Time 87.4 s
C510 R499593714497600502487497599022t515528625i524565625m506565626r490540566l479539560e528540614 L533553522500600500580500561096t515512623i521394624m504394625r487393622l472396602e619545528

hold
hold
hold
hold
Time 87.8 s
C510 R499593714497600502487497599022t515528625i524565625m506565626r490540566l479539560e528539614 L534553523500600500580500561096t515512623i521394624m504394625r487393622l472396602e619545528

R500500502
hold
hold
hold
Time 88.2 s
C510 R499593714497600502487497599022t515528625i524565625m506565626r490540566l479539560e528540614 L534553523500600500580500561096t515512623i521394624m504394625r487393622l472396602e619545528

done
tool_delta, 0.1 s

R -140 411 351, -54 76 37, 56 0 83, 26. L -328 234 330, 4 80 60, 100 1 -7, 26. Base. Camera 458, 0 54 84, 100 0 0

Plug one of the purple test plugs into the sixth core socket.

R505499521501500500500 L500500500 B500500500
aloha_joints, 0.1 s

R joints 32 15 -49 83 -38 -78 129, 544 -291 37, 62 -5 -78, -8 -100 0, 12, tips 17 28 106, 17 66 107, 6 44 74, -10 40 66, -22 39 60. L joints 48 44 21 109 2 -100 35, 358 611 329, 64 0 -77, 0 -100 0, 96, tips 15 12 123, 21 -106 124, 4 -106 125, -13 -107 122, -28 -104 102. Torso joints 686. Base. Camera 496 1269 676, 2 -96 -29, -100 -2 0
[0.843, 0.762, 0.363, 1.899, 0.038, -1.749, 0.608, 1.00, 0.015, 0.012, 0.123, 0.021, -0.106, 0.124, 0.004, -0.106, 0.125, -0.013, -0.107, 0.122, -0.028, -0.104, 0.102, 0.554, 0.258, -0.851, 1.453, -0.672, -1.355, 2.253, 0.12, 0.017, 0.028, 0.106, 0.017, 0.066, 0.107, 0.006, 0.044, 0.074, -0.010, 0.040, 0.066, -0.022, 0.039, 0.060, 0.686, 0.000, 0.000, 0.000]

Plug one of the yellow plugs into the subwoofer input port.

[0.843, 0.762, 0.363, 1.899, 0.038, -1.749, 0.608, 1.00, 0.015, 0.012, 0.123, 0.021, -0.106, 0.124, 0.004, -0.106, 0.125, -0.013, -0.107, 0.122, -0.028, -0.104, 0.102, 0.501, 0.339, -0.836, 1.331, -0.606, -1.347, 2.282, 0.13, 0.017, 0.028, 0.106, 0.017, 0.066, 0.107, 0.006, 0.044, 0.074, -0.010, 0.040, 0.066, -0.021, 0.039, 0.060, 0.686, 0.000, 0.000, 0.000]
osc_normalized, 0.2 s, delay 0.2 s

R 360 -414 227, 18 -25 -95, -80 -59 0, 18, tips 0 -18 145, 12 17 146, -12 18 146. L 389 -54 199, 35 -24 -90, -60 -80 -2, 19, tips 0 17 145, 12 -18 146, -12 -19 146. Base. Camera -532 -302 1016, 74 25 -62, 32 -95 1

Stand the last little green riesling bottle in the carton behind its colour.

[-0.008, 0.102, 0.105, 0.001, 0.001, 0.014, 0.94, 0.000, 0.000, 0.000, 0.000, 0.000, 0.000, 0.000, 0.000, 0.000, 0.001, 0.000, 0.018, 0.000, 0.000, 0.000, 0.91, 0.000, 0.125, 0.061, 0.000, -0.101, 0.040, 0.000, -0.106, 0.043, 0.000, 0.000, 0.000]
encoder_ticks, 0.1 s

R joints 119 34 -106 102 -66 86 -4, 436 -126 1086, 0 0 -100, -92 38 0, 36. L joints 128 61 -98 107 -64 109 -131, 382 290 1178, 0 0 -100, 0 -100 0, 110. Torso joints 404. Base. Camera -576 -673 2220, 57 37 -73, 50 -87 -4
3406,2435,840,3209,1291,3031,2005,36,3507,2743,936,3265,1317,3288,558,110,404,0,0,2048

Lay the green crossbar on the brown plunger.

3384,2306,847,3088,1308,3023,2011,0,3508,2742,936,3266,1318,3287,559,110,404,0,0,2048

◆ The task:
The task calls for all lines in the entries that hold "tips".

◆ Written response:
R joints 32 15 -49 83 -38 -78 129, 544 -291 37, 62 -5 -78, -8 -100 0, 12, tips 17 28 106, 17 66 107, 6 44 74, -10 40 66, -22 39 60. L joints 48 44 21 109 2 -100 35, 358 611 329, 64 0 -77, 0 -100 0, 96, tips 15 12 123, 21 -106 124, 4 -106 125, -13 -107 122, -28 -104 102. Torso joints 686. Base. Camera 496 1269 676, 2 -96 -29, -100 -2 0
R 360 -414 227, 18 -25 -95, -80 -59 0, 18, tips 0 -18 145, 12 17 146, -12 18 146. L 389 -54 199, 35 -24 -90, -60 -80 -2, 19, tips 0 17 145, 12 -18 146, -12 -19 146. Base. Camera -532 -302 1016, 74 25 -62, 32 -95 1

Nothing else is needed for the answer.